SWBAT graph parametric equations.

A car and set of keys have been stolen - what does this have to do with parametric equations?

25 minutes

The purpose of today’s lesson is to give students two contexts that will build **conceptual understanding of parametric equations**. I really want my students to understand that there is a single input (usually time) and an ordered pair output. I feel that this is a great lesson to build that knowledge. I adapted these tasks from similar ones I found in a College Preparatory Mathematics textbook.

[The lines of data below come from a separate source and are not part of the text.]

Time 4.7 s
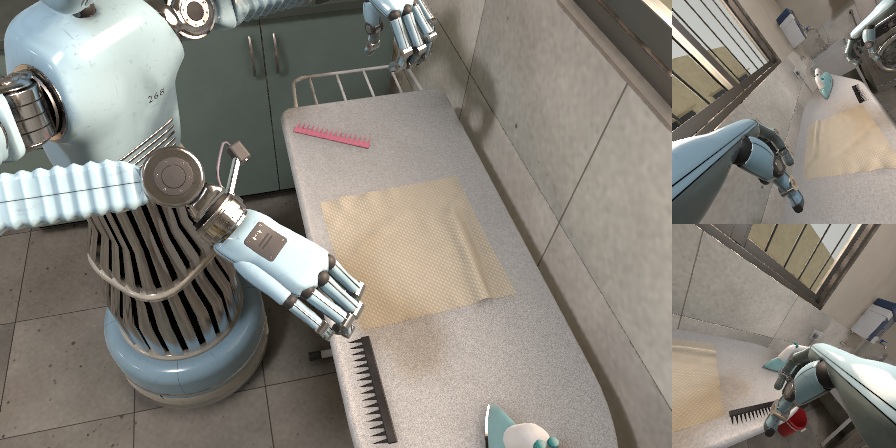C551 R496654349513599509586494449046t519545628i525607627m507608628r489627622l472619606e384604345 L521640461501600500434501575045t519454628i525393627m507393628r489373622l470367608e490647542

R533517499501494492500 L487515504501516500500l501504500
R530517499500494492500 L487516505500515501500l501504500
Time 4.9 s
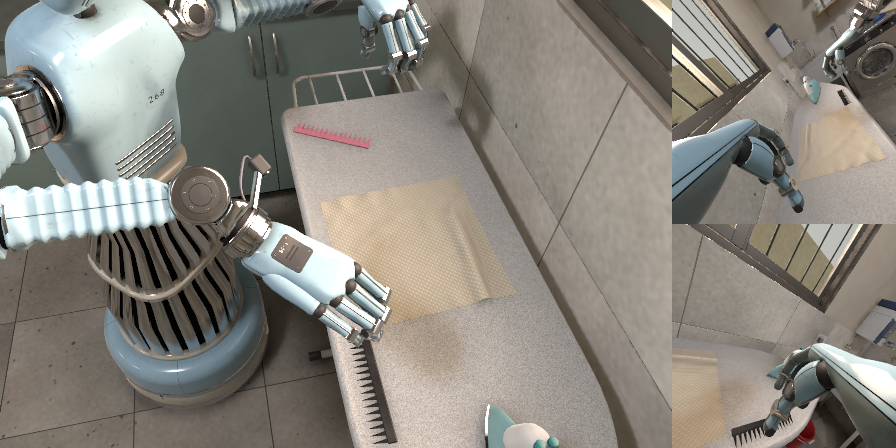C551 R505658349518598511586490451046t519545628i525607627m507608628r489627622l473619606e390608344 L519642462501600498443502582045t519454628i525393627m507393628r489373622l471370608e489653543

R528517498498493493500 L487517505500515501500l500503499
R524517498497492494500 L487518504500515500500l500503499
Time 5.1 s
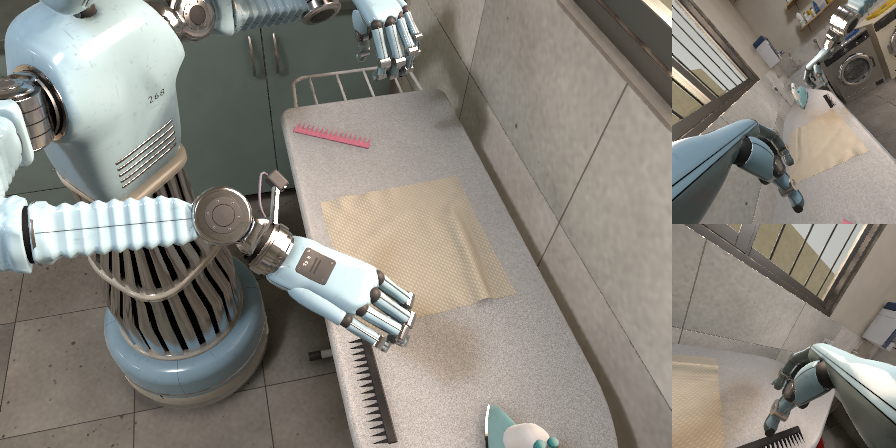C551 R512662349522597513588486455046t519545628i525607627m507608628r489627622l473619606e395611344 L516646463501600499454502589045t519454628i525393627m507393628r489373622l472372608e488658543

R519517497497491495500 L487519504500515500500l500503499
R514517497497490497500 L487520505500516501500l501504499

I give students the task worksheet and I have them work on it with their table groups. It is quite lengthy so I usually give them 20 – 30 minutes. As they are working on it I will circulate around the room to make sure that they are on the right track and to look out for general trends. Here is a list of a few things that I will key in on:

- Are students graphing correctly (e.g. not putting
*t*on the*x*-axis)? - Are the scales of the graph appropriate and accurate?
- What assumptions of the path of the car or the keys are students making?
- Do students understand what the input and output are?

20 minutes

After students have had sufficient time to work we will start discussing as a class. I will choose a student to share graphs in both instances as our starting point. Then we will discuss the questions. In this document I added some notes (in red) to show what answers and **ideas I want to bring out in class**. If these ideas do not come out naturally by my students, I will ask questions to get us there.

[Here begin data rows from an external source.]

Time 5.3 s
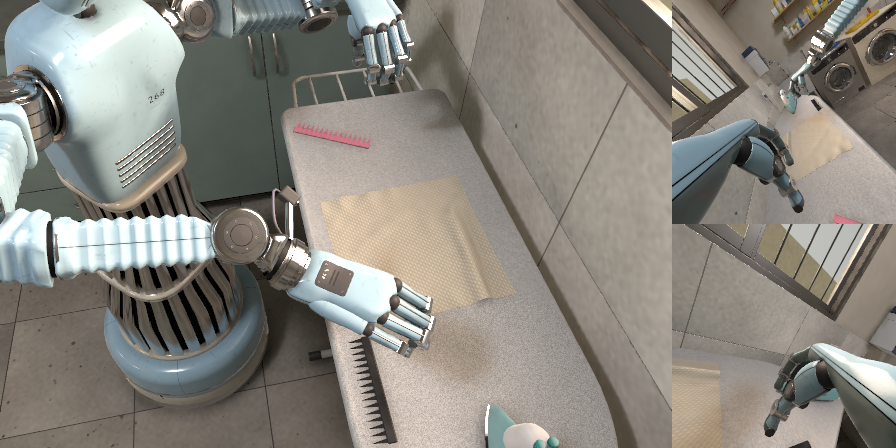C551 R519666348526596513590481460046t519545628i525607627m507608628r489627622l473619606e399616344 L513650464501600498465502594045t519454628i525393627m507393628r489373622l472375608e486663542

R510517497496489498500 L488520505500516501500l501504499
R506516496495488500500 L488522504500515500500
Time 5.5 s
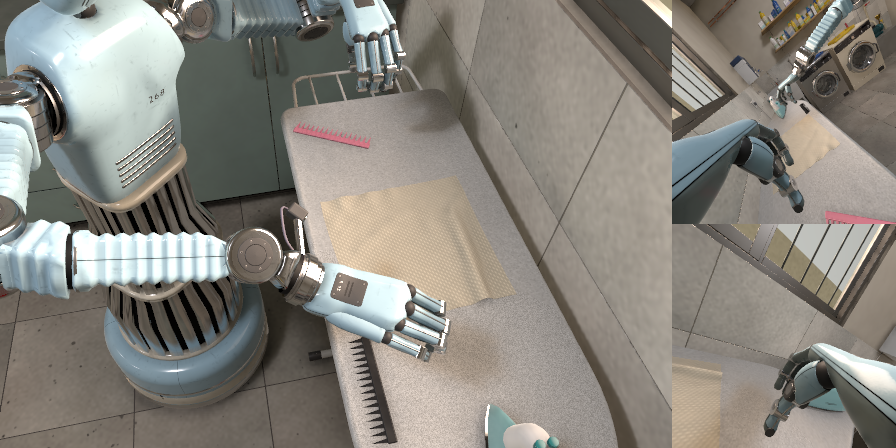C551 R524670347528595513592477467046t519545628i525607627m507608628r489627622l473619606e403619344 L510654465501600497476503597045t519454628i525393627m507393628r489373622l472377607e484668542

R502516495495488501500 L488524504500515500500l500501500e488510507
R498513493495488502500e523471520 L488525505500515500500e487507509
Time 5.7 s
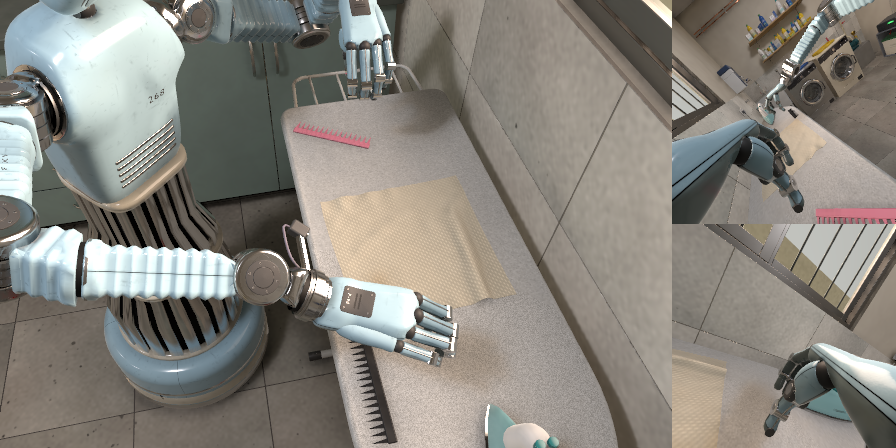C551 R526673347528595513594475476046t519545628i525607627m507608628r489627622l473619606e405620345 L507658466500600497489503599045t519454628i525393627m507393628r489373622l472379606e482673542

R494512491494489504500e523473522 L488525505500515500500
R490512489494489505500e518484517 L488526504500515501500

For question #7, it can be **really surprising** that the speed of the wind has no affect on when the keys will hit the ground. It is counterintuitive for some students to think that the keys will hit the ground at 4 seconds regardless of how fast the wind is going. Mythbusters did **an awesome demonstration** to prove that this is true. I show this clip to my students to convince them.

5 minutes

To close the lesson, I introduce the vocabulary associated with parametric equations. Students will write this summary down in the box at the end of their worksheet. The **important vocabulary** is shown below.